PROFILE
Armando Solar-Lezama
Programming Machines to
Program Bits
BY MICHAEL BERNS TEIN
DOI: 10.1145/1836543.1836556
It’s the rare programmer who doesn’t get frustrated by her own code. Bugs are tough to pinpoint, race conditions produce unpredictable results, and performance tweaks means rewiring large blocks of code.
For most programmers, these situations are just a fact of
life. Others are a bit more introspective, recognizing when they
tend to make the same errors over and over.
And a select few of those intend to do something about it.
Professor Armando Solar-Lezama is one of them.
Solar-Lezama is a programming systems researcher at the
Massachussets Institute of Technology’s Computer Science
and Artificial Intelligence Lab (CSAIL), and a recent Ph.D.
graduate from University of California-Berkeley. If he gets his
way, you will be programming more complex systems with less
hassle. His modus operandi is to use automation and reasoning
to support difficult programming problems. For example, his
graduate research let programmers specify a sketch of an
implementation, and used a program synthesizer to transform
the sketch into a full and correct implementation.
In his most recent work, Solar-Lezama is thinking about
large codebases. “The programming problem is no longer,
‘How do I do this from scratch?’ It’s, ‘ Where can I find all the
components that I’m sure are out there to do all these different
pieces of the task, and how do I get them to talk to each
other?” he says.
Even when the platform is carefully engineered and
extensible, like the Eclipse platform, it’s still absolutely a pain
to insert new code into the system. Solar-Lezama aims to
extend IDEs beyond their current superficial understanding of
types and names to support new code injection into an existing
large-scale software system.
Though Solar-Lezama is looking to the future, his recent
time in graduate school gives him an interesting perspective
on research methodology. Transitioning into a faculty position
at a number one computer science department isn’t easy, but
he thinks the larger change actually occurs during graduate
school. He winces a bit at the memory of it.

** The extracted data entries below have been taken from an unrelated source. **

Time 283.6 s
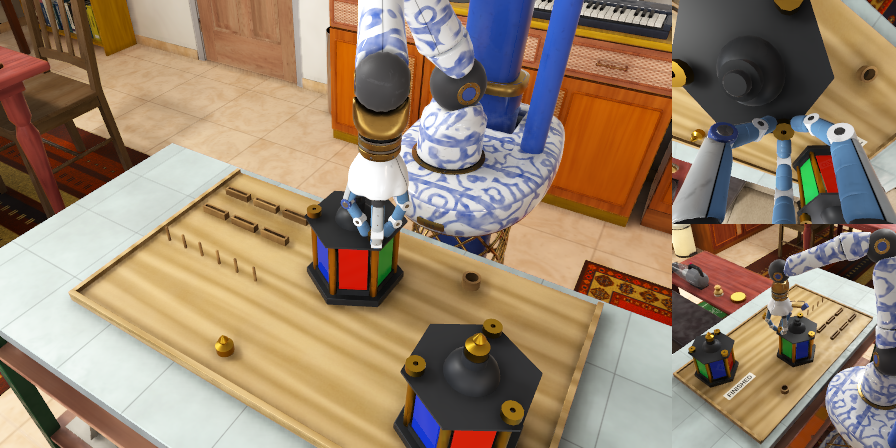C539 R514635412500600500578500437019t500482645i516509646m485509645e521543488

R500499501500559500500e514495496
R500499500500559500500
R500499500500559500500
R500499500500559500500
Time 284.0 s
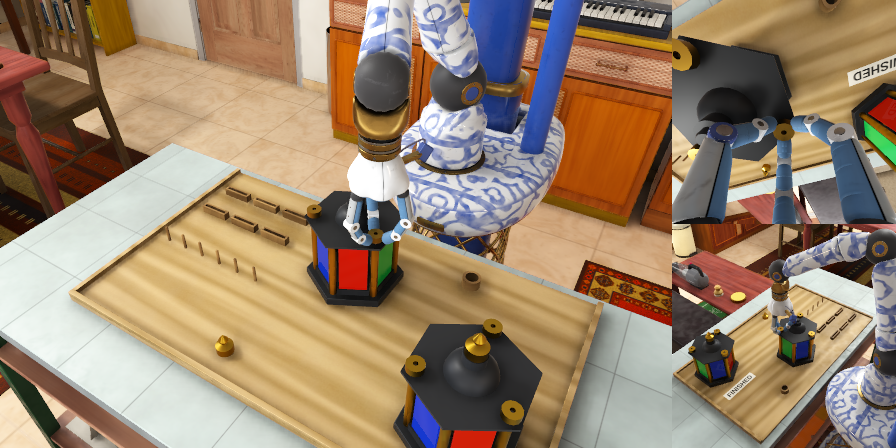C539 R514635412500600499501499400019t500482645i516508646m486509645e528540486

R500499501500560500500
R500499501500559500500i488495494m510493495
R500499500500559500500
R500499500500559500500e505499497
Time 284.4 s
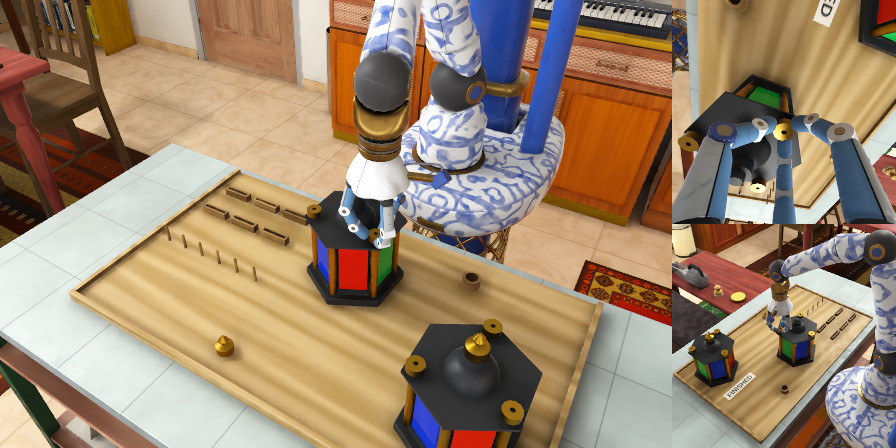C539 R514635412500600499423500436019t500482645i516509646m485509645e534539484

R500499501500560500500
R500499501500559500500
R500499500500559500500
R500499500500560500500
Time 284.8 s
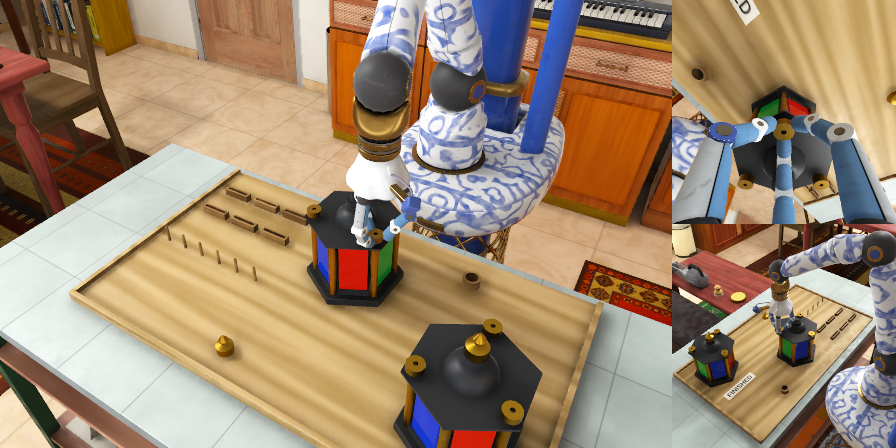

“Very early in my graduate student career, I got so
passionate about the details of the research. It’s very easy to
lose the big picture perspective of where the research is going
and where [you] want to take it. Then you crack the problem
and realize… now what?” he says. The maturing comes not
when a researcher moves out of low-level issues (he would
argue that that shift rarely happens) but when he or she
becomes more agile in moving up and down the conceptual
ladder, from low-level implementation to big picture directions.
What brought the MIT
professor to research in
programming systems? He was originally a nuclear engineer,
he explains, but shifted to computer science after a particular
experience as a freshman in college. A lecturer mentioned in
passing that nobody knew whether it was possible to solve the
Traveling Salesman problem in polynomial time, “and I thought,
nah, that can’t be right,” Solar-Lezama remembers. After 10
consecutive all-nighters, he still hadn’t actually solved the
NP-complete problem (or he wouldn’t have needed graduate
school to land that MIT professorship), but it was enough to get
him hooked.
Questions that were fading when he took on his ill-fated
battle against P vs. NP are now returning to prominence. “For
a while, computers got faster than we really needed them to
be. We could just count on Moore’s law and pile in the layers of
abstraction, worry about issues like programmability and move
responsibilities to the runtime system.”
However, with the coming of age of hand-held devices and
limited battery life, performance and power matter again.
Solar-Lezama wants to leverage programmers’ creativity and
insight in solving these problems, but thinks it will be important
to separate functionality from performance where possible. He
explains, “What you really want are programming technologies
that let you say, ‘On one hand, this is what my program needs
to do. Separately, these are the cool tricks you should be
using to get the performance.’” Then, rather than write a
dozen different versions of a system for states like plugged-
in activity, battery-driven activity, and low-battery activity,
a program synthesizer can combine the constraints and the
tricks to produce an on-demand version of the program. Of
course, testing then becomes exponentially harder, but the
synthesizer can tell the programmer which situations to
test in order to encounter possible interactions, and can use
equivalence checking to make sure that two versions of the
code are functionally equivalent.
In this way, Solar-Lezama hopes to bind theoretical work
like equivalence checking with pragmatic considerations
like power consumption. He has a streak of creativity that
suggests he’ll succeed, too. As a graduate student, he once
wired an entire concolic automated test generation tool using
the text processing utility Awk. So next time you wish you could
program better, keep in mind that Solar-Lezama is working on
it, although you might need to install Awk to use it.